公正証書遺言は公証人手数料令で決まっています。目的の価額ごとに、200万円超500万円以下が13,000円、500万円超1,000万円以下が20,000円、1,000万円超3,000万円以下が26,000円、3,000万円超5,000万円以下が33,000円、5,000万円超1億円以下が49,000円です。手数料は相続させる人ごとに計算して合算し、全体の財産が1億円以下のときは遺言加算として13,000円が足されます。原本の枚数が3枚を超えると1枚あたり300円、公証人が自宅や施設に出張する場合は日当が1日2万円・4時間以内1万円と交通費がかかります(日本公証人連合会 公正証書遺言の作成手数料/2026年7月30日確認)。
どちらの型が向くかは、相続人の数、不動産の分け方、揉める見込みで変わります。編集部は士業ではないため、有利不利の判定はしません。相続人の数、不動産の名義と持分、借入の有無をメモにしてから、弁護士か司法書士に持ち込む順番が早いです。
親への切り出し方。物の話から入ると止まる
やることリストが完成しても、親が乗らなければ1つも進みません。会話が止まるのは、片づけの提案として持ち出したときです。物の話は、持ち主の判断を否定する形になりやすいためです。
入口は紙にする
目の前にある事務の紙から入ると、会話が続きます。固定資産税の納税通知書、墓の管理料の請求書、保険の更新案内、年金の書類、給湯器や屋根の見積もり。どれも親が受け取っているもので、片づけの話ではありません。
言い方の型3つ
- 主語を手続きにする:「片づけて」ではなく「連絡先だけ教えて」。やってほしい作業ではなく、聞きたい情報を1つに絞ります
- 物ではなく場所を聞く:「通帳はどこ」ではなく「もし何かあったとき、最初に開ける引き出しはどこ」。中身の説明を求めないので身構えられません
- 捨てる話をしない:捨てるか残すかの二択にすると会話が終わります。写真は撮って残す、家具は売る、農具は使う人に譲る。出口を3つ以上出すと、親が選ぶ側に立てます
断られたときの落とし所
全部が無理でも、金と契約の在りかを数行だけ残せれば、期限のある手続きは動きます。1回で全部を取ろうとせず、1回の帰省で1項目にすると続きます。聞く人は1人に決めてください。兄弟が並んで囲むと、相談ではなく詰問になります。

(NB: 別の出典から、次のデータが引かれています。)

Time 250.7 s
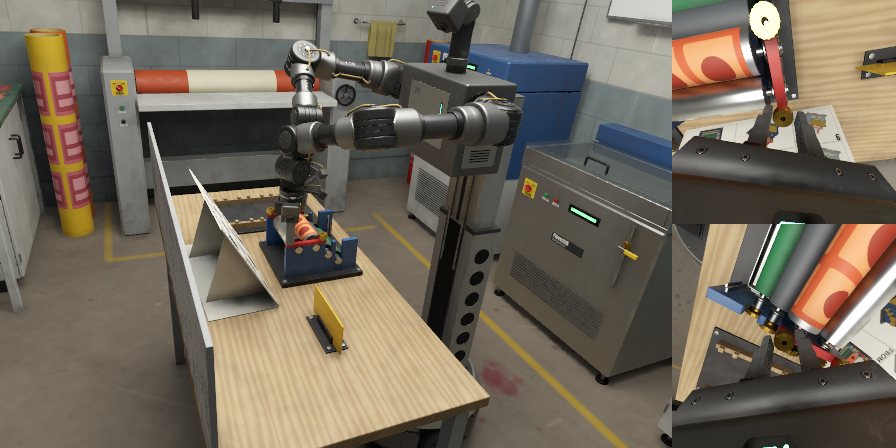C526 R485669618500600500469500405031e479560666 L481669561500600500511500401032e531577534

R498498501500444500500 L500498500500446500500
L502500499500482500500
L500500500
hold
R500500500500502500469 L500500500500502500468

親の判断能力が落ちてからでは、実家の売却に家庭裁判所の許可が必要になる場面が出てきます。時期の考え方は生前整理とは?親が元気なうちに決めておく5つのことで扱っています。
自分でやるか頼むか。資格は民間資格だと知っておく
生前整理を看板にした資格がいくつもあります。国家資格ではなく、民間団体の認定です。生前整理アドバイザーは生前整理普及協会の認定で、2級から準1級、1級、認定指導員へ順に進む形で、途中の級からは受講できません。ほかに認定作業士、診断士、相談士などの講座が用意されています(一般社団法人生前整理普及協会 講座のご案内/2026年7月30日確認)。遺品整理士も民間の認定資格です。

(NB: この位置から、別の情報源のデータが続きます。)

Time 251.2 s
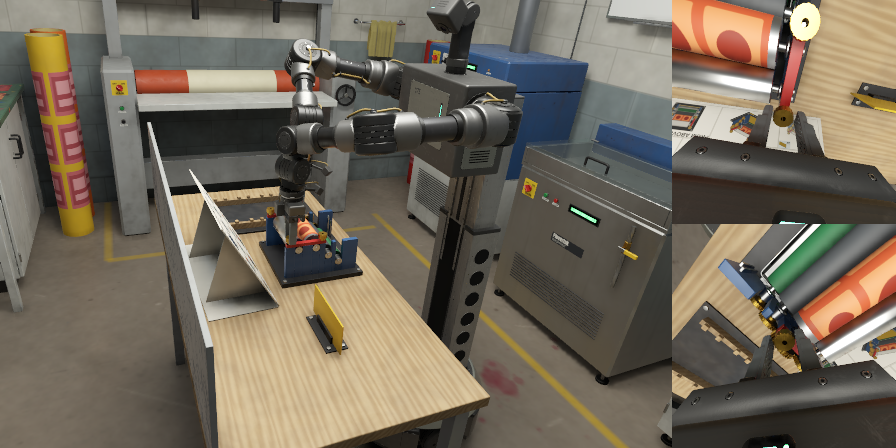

資格の有無は、作業の丁寧さや料金の妥当性を保証するものではありません。見るのは、一般廃棄物処理業の許可の有無、内訳のある見積書を出すか、キャンセル料の条件を先に示すかです。資格はその次の材料になります。
頼む範囲は切って渡せる
- 大型家具と家電の搬出だけ
- 1部屋だけ、物置と庭だけ
- 買取を併用して総額を下げる
- 立会いは誰がするか。立会いなしにすると、残す物の判断が業者に渡ります
料金は物量と搬出経路で動くため、2社以上の訪問見積もりが前提になります。生前整理は本人が立ち会って残す物を決めるので、遺品整理より仕分けの時間が長くなり、時間制の料金が向く場合もあります。間取り別の費用目安と、アドバイスのみ・財産目録の作成代行といった作業単位の料金は生前整理とは?親が元気なうちに決めておく5つのことに一覧で置いてあります。
料金と対応内容を先に比べる
遺品整理士が在籍する全国の業者を、地域と作業内容で絞って比較できます。相見積もりを前提に2社以上を候補に残すと、当日の追加料金の話に巻き込まれにくくなります。

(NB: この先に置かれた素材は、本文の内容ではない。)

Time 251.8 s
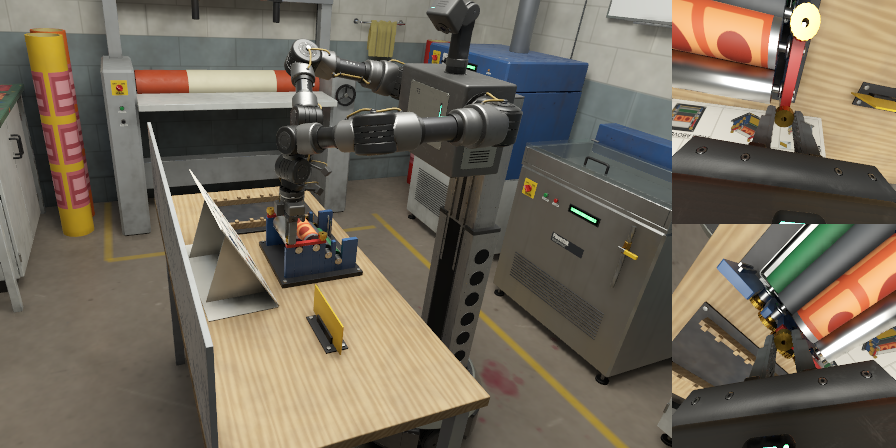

遺品整理の料金を比べる生前整理のやることについてよくある質問
何から始めればいいですか
金と契約の在りかを1枚にすることからです。金額を書く必要はありません。金融機関名、保険、毎月の引き落とし、借入の有無の4行でも、死亡後の期限に間に合う情報になります。
親が話に乗りません
片づけを議題から外してください。納税通知書、墓の管理料、保険の更新のような紙を指して1項目だけ聞く形にすると続きます。1回の帰省で1項目で十分です。
業者に頼むタイミングはいつですか
4つの箱のうち、渡す物と売る物が決まってからです。決まる前に呼ぶと、判断を業者に預ける形になり、後から後悔が出ます。逆に、大型家具の搬出だけを先に頼むのは順番として問題ありません。
費用はどのくらい見ておけばいいですか
公表されている目安でも、同じ間取りで下限と上限が数倍違います。金額を1点で覚えるより、幅が出る理由(物量、搬出経路、買取の有無、階数とエレベーター)を押さえたほうが見積書を読めます。
相続登記や税金の判断も生前整理でできますか
判断はできません。登記の申請の代理や書面の作成を業として行えるのは司法書士と弁護士で、税額の計算は税理士の領域です。生前整理でやれるのは、名義、持分、建築年、相続人の数、借入の有無をそろえておくことまでです。そこまで用意すると、専門家に会ってからの時間が短くなります。